The MALORCA project team has been working on solving issues with narrowband/wideband mismatch in speech recognition of ATC data. In recent years, large corpora of wideband training data (i.e. sampled with 16 kHz or higher) have been collected for building state-of-the-art applications that process wideband speech. One difficulty in the deployment of automatic speech recognition systems arises when the target systems in operation only records narrowband speech (i.e. sampled with 8 kHz), as this is often case in the ATC world. Most of the speech corpora already recorded for incident evaluation are only sampled with 8 kHz.
The performance obtained by restricting the input bandwidth of the recognizer to 8 kHz is significantly lower, since wideband (16 kHz) speech contains information that is useful for classifying phones. Nevertheless, many training corpora for adapting the acoustic models are available from ATC world. These wideband training data sets are not directly usable for 8 kHz applications. Just down sampling them to 8 kHz loses information.
MALORCA project, therefore, investigated mixed-bandwidth training using deep neural networks (DNN) through multi-task learning and hierarchical DNN structures. These networks are able to jointly predict wideband and narrowband targets, and therefore indirectly exploit both narrowband and wideband speech features. Our experimental work shows cross-portability of speech features extracted using deep learning for domain adaptation even if there is a mismatch in sampling rates.

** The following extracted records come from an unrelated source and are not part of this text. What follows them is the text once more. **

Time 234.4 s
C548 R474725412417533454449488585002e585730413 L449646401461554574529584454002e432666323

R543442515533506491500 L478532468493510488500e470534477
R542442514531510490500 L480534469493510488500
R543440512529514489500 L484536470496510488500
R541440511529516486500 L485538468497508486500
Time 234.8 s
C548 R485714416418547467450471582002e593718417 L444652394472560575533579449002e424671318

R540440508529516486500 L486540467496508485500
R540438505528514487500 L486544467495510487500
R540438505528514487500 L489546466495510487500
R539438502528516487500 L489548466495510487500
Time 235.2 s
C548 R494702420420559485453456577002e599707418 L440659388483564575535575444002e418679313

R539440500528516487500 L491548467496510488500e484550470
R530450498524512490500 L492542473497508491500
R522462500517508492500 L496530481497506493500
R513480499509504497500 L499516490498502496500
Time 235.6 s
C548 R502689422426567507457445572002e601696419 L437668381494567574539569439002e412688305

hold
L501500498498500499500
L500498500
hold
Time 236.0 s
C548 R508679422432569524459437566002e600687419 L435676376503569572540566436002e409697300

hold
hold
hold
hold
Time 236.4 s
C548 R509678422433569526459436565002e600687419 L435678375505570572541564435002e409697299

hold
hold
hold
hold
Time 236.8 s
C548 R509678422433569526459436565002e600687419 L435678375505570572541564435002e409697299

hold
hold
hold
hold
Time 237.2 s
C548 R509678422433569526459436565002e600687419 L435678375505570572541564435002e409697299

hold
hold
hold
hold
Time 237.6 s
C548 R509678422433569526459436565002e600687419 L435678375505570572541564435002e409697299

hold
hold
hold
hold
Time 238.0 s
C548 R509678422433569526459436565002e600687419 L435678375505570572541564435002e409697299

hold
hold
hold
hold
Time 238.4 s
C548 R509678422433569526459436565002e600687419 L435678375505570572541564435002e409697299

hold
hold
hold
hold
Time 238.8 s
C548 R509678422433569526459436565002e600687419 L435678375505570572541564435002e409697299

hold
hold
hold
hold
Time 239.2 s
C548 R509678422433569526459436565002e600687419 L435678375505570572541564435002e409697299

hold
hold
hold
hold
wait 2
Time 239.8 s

The proposed approaches were evaluated on air traffic control operator speech sampled at 8 kHz. Achieved results (about 10% relative improvement in word error rate compared to just down sampling the training data to 8 kHz) reveal that wideband training data can be exploited to improve the recognition performance of narrowband speech by using multi-task DNN learning. MALORCA project plans to use these findings, i.e. combining 8 kHz and 16 kHz data, in building and improving the baseline speech recognition system, which will be used in work package 4 more further improvements by machine learning techniques.
Furthermore, Idiap Research Institute has progressed in the work of automatic acoustic model learning through using unsupervised adaptation techniques. We are currently experimenting with low dimensional structures of phone posteriori probabilities and their further enhancement for deep learning based acoustic modeling. The proposed technique allows to efficiently exploiting untranscribed speech data (new ATC recordings) for automatic adaptation of acoustic models toward ATC domain.